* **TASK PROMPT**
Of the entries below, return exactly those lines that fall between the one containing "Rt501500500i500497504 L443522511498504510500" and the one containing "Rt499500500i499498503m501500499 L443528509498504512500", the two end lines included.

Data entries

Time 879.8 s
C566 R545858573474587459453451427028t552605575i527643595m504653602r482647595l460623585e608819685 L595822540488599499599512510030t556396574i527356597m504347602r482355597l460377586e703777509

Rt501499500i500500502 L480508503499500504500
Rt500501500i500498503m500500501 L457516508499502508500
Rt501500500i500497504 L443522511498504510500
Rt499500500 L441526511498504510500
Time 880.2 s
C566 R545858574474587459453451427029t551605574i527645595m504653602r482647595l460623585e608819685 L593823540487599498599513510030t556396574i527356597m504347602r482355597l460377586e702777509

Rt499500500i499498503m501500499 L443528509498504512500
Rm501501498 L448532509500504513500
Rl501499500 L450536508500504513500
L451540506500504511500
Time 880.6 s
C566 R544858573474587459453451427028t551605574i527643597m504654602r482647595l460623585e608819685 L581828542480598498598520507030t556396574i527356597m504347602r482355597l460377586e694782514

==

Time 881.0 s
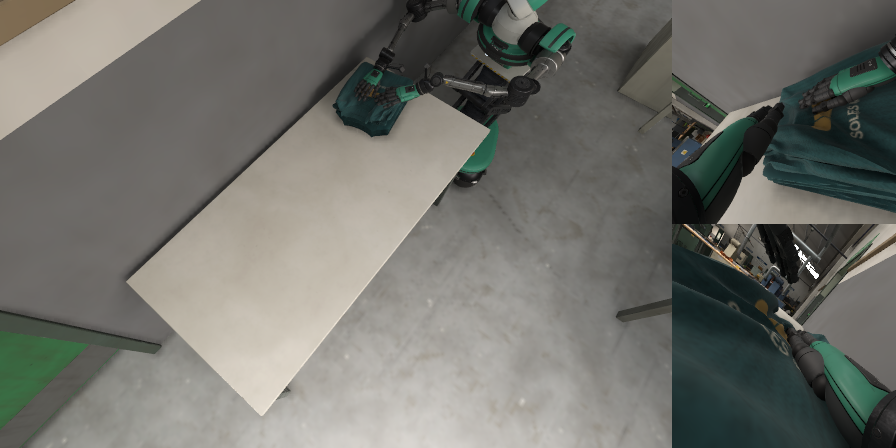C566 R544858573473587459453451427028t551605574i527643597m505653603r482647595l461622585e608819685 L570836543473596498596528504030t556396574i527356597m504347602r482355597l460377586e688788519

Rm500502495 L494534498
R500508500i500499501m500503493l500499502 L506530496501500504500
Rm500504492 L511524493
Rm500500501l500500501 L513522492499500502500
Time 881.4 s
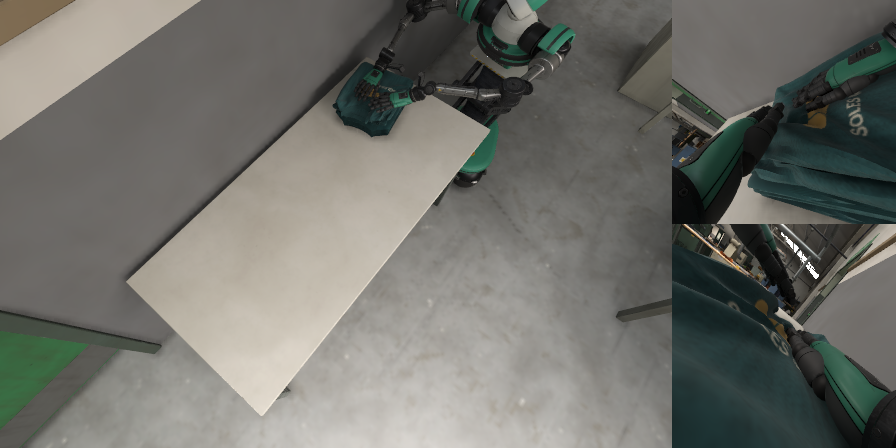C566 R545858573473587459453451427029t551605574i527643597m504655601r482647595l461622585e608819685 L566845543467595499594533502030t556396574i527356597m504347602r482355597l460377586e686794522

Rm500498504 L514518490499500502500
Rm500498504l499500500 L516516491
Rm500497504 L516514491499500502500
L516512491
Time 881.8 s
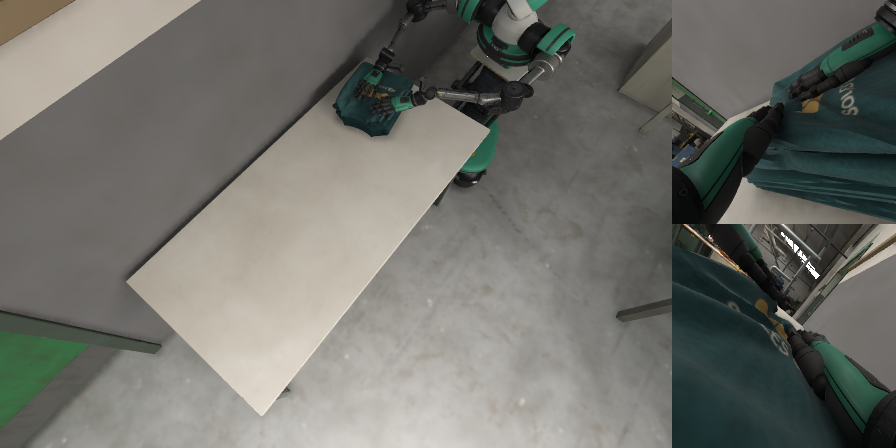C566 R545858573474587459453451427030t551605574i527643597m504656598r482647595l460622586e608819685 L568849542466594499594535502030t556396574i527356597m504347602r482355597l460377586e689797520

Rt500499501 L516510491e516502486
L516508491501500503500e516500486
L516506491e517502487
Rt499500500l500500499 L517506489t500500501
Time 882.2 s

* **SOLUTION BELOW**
Rt501500500i500497504 L443522511498504510500
Rt499500500 L441526511498504510500
Time 880.2 s
C566 R545858574474587459453451427029t551605574i527645595m504653602r482647595l460623585e608819685 L593823540487599498599513510030t556396574i527356597m504347602r482355597l460377586e702777509

Rt499500500i499498503m501500499 L443528509498504512500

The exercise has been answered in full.